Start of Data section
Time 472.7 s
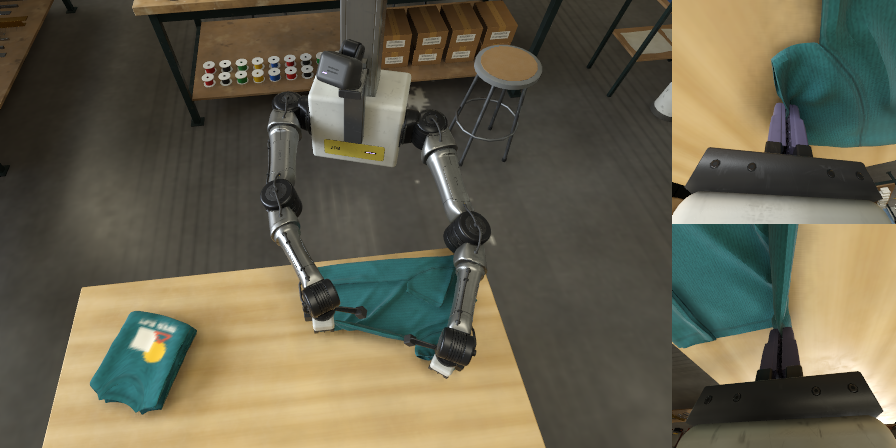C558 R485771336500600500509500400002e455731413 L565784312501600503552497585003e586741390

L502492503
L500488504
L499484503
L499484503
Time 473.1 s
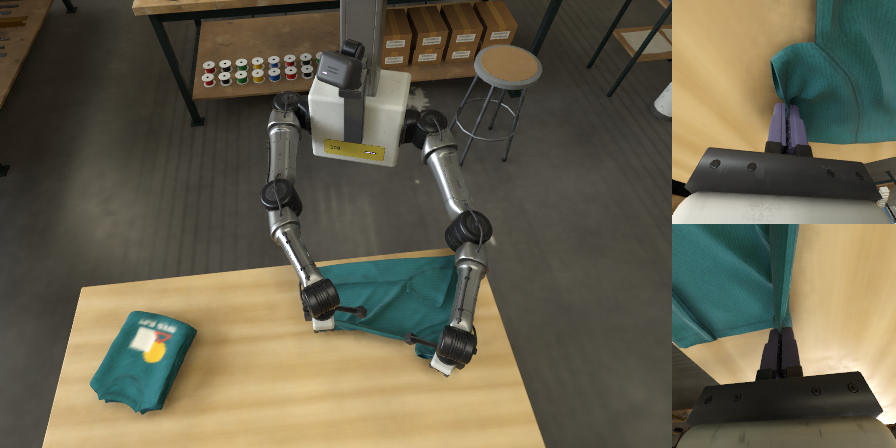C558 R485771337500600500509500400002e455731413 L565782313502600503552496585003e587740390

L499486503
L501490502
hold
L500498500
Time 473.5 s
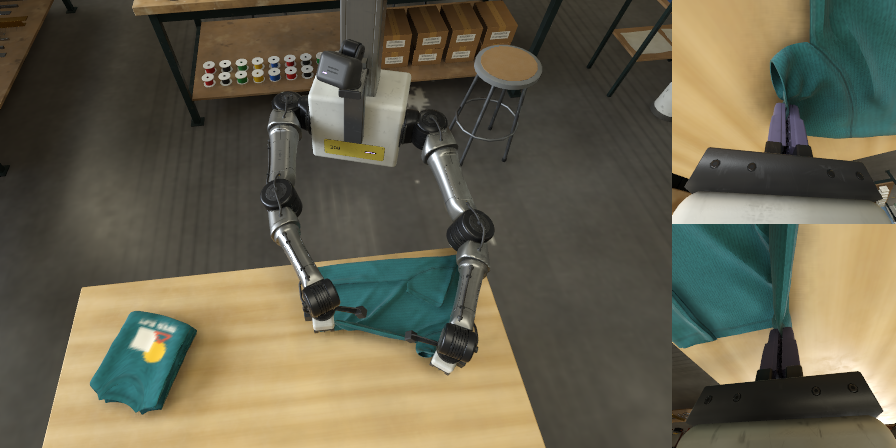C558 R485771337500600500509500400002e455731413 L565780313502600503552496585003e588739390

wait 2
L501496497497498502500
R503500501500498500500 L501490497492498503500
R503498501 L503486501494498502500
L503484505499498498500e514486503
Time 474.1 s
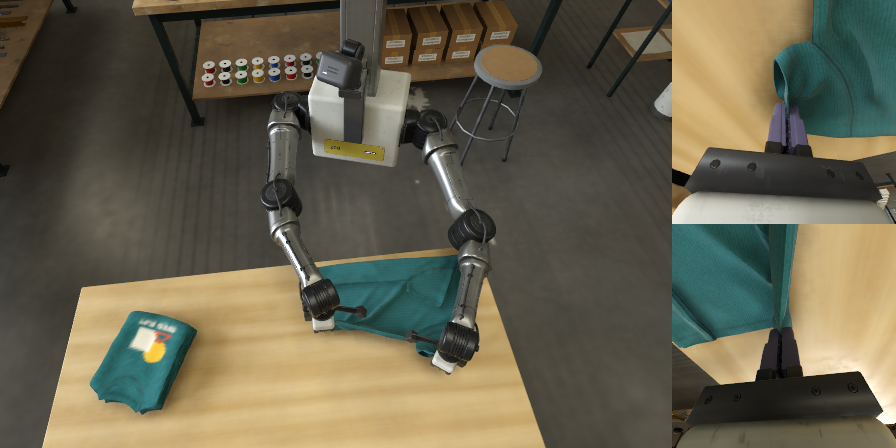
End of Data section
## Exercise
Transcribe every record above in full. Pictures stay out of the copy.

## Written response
Time 472.7 s
C558 R485771336500600500509500400002e455731413 L565784312501600503552497585003e586741390

L502492503
L500488504
L499484503
L499484503
Time 473.1 s
C558 R485771337500600500509500400002e455731413 L565782313502600503552496585003e587740390

L499486503
L501490502
hold
L500498500
Time 473.5 s
C558 R485771337500600500509500400002e455731413 L565780313502600503552496585003e588739390

wait 2
L501496497497498502500
R503500501500498500500 L501490497492498503500
R503498501 L503486501494498502500
L503484505499498498500e514486503
Time 474.1 s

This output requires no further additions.